No, compadrito, ahora llega con el otro que quedó en su lugar allá en el gobierno.

En esa frase cabe toda una radiografía de nuestras relaciones humanas. El menudo no seguía al compadre; seguía al poder.

La anécdota provoca una sonrisa amarga, pero también una profunda reflexión. Hay afectos que no están ligados a la persona, sino a la utilidad que esa persona representa. Mientras alguien puede gestionar un empleo, recomendar a un familiar, resolver un trámite, facilitar un apoyo o acercar a otros al poder, su presencia parece indispensable.

Cuando esa utilidad desaparece, muchos vínculos revelan su verdadera fragilidad.

Lo más doloroso es que esta realidad no se limita a la política. También aparece en los espacios laborales, en las organizaciones sociales y, tristemente, dentro de las propias familias. Hay parientes que llaman con frecuencia mientras necesitan ayuda económica, recomendaciones, influencias o acompañamiento; cuando las circunstancias cambian, el silencio ocupa el lugar del afecto.

Entonces comprendemos que la sangre puede unir los apellidos, pero no siempre une los corazones.

Esta experiencia obliga a reflexionar sobre el verdadero sentido de la gratitud. Ayudar no debería convertirse en una inversión emocional esperando reconocimiento eterno. Quien hace el bien únicamente para ser recordado terminará acumulando decepciones. La verdadera generosidad consiste en actuar conforme a nuestros principios, aunque sepamos que algunos olvidarán pronto lo recibido.

Sin embargo, tampoco debemos caer en la ingenuidad. La vida enseña a distinguir entre el amigo auténtico y el acompañante de ocasión. El primero permanece cuando ya no hay puestos que ofrecer, favores que gestionar ni beneficios que repartir. Es aquel que llega cuando la mesa está vacía, no solo cuando huele a menudo recién servido.

La sabiduría popular lo resume mejor que muchos tratados de sociología. “Mientras el árbol tiene frutos, todos se arriman a darle sombra”. Y otro refrán igualmente certero advierte… “Cuando el dinero o el poder se van por la puerta, muchos afectos salen detrás de ellos”.

Por eso conviene revisar nuestras propias relaciones. ¿Cuántas personas nos buscan por quienes somos y cuántas por lo que representamos? ¿Cuántos permanecen cuando atravesamos dificultades, enfermedades, fracasos o simplemente una etapa de silencio y sencillez?

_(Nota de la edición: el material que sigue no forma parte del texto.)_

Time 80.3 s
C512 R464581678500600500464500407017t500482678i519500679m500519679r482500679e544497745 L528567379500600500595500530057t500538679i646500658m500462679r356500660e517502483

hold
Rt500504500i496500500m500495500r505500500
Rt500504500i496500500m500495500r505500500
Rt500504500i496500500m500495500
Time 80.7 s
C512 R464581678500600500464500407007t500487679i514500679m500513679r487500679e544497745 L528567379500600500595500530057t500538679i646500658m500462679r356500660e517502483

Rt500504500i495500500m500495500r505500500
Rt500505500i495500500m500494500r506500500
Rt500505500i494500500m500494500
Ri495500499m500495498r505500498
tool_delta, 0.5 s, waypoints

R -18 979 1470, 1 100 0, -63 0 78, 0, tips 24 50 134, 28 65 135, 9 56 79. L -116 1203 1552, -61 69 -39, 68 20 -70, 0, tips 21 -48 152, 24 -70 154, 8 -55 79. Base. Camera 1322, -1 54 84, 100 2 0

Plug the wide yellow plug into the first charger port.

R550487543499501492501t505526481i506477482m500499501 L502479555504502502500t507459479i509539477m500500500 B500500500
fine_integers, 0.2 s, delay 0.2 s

La respuesta puede doler, pero también libera. Porque descubrir la verdad sobre las personas evita seguir alimentando expectativas falsas.

A veces una decepción oportuna vale más que una lealtad fingida prolongada durante años.

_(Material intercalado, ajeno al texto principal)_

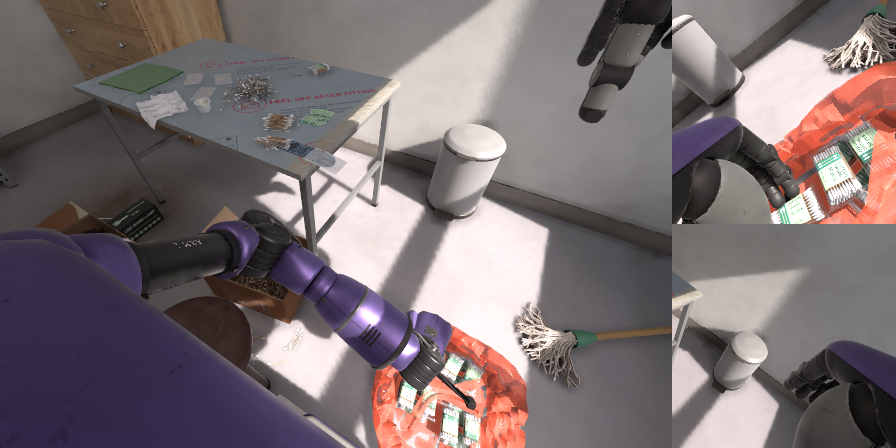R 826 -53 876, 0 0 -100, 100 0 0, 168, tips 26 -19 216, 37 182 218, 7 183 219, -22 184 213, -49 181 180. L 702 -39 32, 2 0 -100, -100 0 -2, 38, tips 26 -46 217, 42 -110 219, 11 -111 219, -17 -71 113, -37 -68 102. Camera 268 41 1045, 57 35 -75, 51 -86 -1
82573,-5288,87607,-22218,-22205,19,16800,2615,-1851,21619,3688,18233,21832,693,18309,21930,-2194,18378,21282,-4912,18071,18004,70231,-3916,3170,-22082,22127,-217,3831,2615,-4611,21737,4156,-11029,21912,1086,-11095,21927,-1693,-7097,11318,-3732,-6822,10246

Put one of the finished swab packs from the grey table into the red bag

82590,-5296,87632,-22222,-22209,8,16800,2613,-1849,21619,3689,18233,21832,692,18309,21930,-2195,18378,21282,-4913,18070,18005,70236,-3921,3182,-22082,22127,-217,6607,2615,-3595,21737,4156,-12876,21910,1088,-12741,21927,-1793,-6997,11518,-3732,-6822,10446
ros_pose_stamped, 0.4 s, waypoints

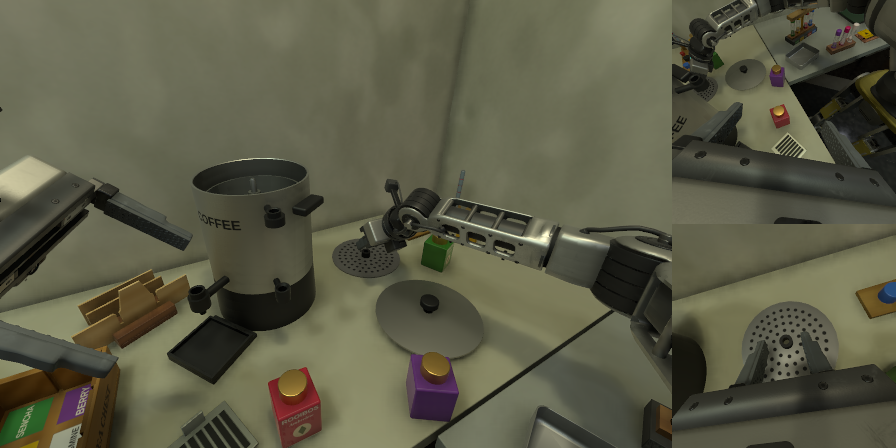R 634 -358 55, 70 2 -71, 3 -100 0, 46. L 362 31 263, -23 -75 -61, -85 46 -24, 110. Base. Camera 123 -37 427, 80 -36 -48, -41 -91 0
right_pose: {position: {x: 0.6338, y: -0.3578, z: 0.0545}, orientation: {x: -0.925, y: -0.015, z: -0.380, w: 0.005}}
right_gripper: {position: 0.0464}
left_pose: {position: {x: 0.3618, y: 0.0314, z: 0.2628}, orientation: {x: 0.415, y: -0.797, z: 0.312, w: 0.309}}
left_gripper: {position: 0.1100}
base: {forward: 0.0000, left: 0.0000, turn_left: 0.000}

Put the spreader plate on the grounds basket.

No se trata de dejar de ayudar ni de cerrar el corazón. El mundo necesita personas solidarias, capaces de tender la mano sin calcular ganancias. Pero también necesita hombres y mujeres con suficiente madurez para no confundir gratitud con dependencia ni amistad con conveniencia.

Al final, los cargos pasan, las influencias cambian de dueño y los reflectores inevitablemente se apagan. Lo único que permanece es la calidad de nuestras acciones y la tranquilidad de nuestra conciencia.

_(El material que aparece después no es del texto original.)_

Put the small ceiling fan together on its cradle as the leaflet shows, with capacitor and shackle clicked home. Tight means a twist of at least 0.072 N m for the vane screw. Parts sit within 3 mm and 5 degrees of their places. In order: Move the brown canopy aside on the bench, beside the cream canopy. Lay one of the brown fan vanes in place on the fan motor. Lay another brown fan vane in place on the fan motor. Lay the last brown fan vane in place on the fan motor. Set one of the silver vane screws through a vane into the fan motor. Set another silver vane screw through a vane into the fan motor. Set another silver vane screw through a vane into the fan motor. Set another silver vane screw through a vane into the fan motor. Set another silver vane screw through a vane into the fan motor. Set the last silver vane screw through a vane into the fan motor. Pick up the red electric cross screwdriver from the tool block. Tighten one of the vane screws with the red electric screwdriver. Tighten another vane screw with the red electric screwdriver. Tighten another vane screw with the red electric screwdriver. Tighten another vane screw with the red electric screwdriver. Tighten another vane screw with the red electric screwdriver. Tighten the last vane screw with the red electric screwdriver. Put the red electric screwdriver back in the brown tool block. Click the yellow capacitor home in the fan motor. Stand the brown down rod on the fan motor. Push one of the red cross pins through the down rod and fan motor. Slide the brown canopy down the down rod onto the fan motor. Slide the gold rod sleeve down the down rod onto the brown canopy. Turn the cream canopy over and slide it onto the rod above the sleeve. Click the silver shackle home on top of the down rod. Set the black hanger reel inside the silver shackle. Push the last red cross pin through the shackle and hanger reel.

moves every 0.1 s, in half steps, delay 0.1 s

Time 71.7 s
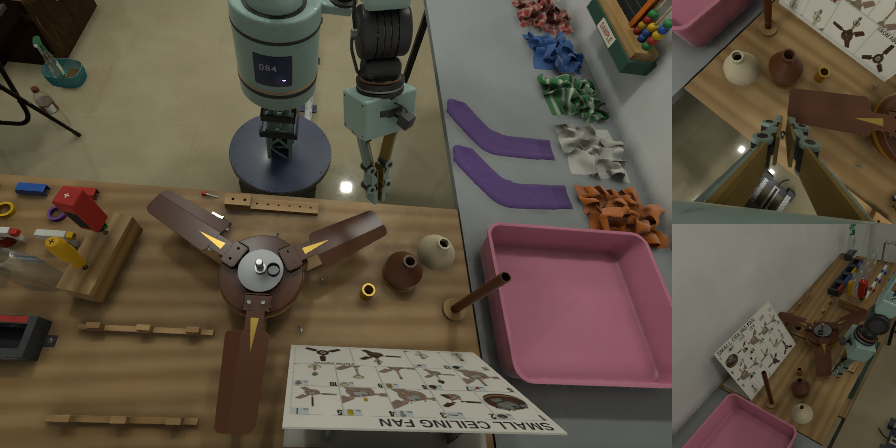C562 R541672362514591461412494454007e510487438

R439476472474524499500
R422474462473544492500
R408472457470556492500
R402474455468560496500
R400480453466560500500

Y quizá la enseñanza más profunda de esta historia del compadre sea que el verdadero afecto no cambia de casa cuando cambia el gobierno. Quien aprecia a la persona seguirá compartiendo el pan, el café o el menudo aunque ya no exista un escritorio oficial de por medio. Quien solo apreciaba el poder buscará otra puerta donde tocar.

Por eso, cuando la vida nos muestre que algunos se alejaron porque ya no ocupamos el puesto, no debemos sentir amargura. Debemos sentir gratitud por haber descubierto a tiempo quién caminaba con nosotros por cariño sincero y quién simplemente seguía el aroma del beneficio.

Y que los refranes no nacieron por casualidad. Nacieron de generaciones enteras observando que el interés suele ser un visitante ruidoso, mientras que la verdadera amistad es una presencia silenciosa que permanece aun cuando ya no hay nada que repartir.

Muchos a los compadres….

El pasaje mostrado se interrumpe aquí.